DeRose, Steven J. 1990.
Stochastic Methods for Resolution of Grammatical Category Ambiguity in Inflected and Uninflected Languages.
Ph.D. Dissertation. Providence, RI: Brown University Department of Cognitive and Linguistic Sciences.
This appendix originally began on page 127.
The programs used for the analyses which I have described total about 15,000 lines source code written in the C language. They were developed on an Apple Macintosh II™ computer. 5 megabytes of RAM are required for the larger analyses; the corpora occupy about 7 megabytes of disk space, and the dictionaries and other data occupy several more megabytes of disk space.
Using this configuration, it takes about 30 minutes to tag and disambiguate the entire Brown Corpus. The smaller Greek New Testament is proportionately faster. Using resolved ambiguity sets or a much smaller dictionary slows the system down somewhat.
There are separate packages for the Brown corpus and for the Greek New Testament, which provide consistent mapping between mnemonic and numeric tags, the latter being used internally. Because the personal computer version of the Brown Corpus encodes all tags numerically, the encoding package is most commonly used to convert numeric tags to mnemonic ones before displaying them to the user. On the other hand, the Greek New Testament corpus keeps all tags in their mnemonic forms, and so the corresponding package is most commonly used to convert tags to numeric form when scanning the GNT for analysis. Both packages use simple array based bisection searches on predefined lists of tags.
Because Volsunga uses numeric tags for all internal operations, tag conversion is performed only at the periphery of the system, thus enabling the same programs to be used with either corpus.
The Brown Corpus and the Greek New Testament are stored in quite different formats. The Brown corpus has tags interspersed between words. The GNT keeps tags in separate files, whose line and token structures are isomorphic. That is, the nth word on the mth line of a word file goes with the nth tag on the mth line of a tag file.
The input packages provide means for opening, closing, and reading word-tag pairs from corpus files. As with the tag encoding packages, corpus-specific input processing is handled in isolation at the periphery of the system; Volsunga itself has almost no need to know which corpus it is working on, and that information is obtained from the input package in use.
The dictionary package stores each word form (not including numerals and a few odd tokens), along with its total frequency and its frequency in each attested category. Storing the total frequency provides redundancy which is useful in verifying that the dictionary is valid. The dictionary is built from a tagged corpus. Internally, a hash table provides fast access, and space is saved by storing words in 2 different sizes of records, depending on word length and degree of ambiguity. This strategy is particularly effective because a large percentage of words are short and have only a few known tags, and therefore the smaller records are almost always used. There is a human-readable export format, which makes the data more portable should it be needed for other purposes.
The dictionary program can also manipulate dictionaries in useful ways.
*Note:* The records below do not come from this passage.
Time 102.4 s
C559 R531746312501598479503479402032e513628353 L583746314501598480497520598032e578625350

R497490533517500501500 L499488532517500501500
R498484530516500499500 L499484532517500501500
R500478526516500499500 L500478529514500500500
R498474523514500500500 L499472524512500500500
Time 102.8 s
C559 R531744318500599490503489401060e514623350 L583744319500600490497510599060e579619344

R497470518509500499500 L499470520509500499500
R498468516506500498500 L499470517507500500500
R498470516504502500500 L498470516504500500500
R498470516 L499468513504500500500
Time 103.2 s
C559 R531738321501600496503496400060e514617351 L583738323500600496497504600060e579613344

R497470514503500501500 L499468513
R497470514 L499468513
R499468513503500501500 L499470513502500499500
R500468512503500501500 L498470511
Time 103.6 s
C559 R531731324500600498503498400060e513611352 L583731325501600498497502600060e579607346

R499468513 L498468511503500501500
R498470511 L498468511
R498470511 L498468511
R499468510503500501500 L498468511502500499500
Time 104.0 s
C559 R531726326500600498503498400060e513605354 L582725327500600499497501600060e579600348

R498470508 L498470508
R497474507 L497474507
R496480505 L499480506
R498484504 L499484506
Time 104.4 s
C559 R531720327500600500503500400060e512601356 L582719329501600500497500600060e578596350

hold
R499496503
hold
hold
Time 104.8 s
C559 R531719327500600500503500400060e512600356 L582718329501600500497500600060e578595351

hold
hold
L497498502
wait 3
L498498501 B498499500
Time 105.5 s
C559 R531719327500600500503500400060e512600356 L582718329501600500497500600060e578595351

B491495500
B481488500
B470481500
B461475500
For example, it can sort the entries by word, by possible tags, or by frequency; it can sort words as if reversed, in order to facility the induction of productive suffixation rules; and it can extract various portions of the data and generate lexicostatistics.
Transitional probability tables are maintained by another package. Such a table is kept in a simple 2-dimensional matrix, accessed on the basis of the (always numerically-coded) tags whose collocation is to be evaluated. Because the normal Greek tag set has 1180 members, and the resolved ambiguity tag set for English is also very large, this package can be set to store its conditional probabilities in cells of varying sizes. Small tag sets can take advantage of storing real number probabilities; larger sets can drop back to storing integer frequencies for both tags and tag pairs, and calculating conditional probabilities dynamically.
This package, like the dictionary package, gathers its data via scanning a tagged corpus, and can load and unload a human-readable format.
Volsunga per se loads an entire sentence at a time, and assigns all known tags to each word via dictionary lookup. Unknown words are first tested for conformity to known numeric formats (e.g. “$1,” “3.14,” “1,234,567,” “1/2,” etc.). This failing, unknown words are given the best several successor tags based on the preceding word. Options are available for trying all tags, or only those considered to represent open classes.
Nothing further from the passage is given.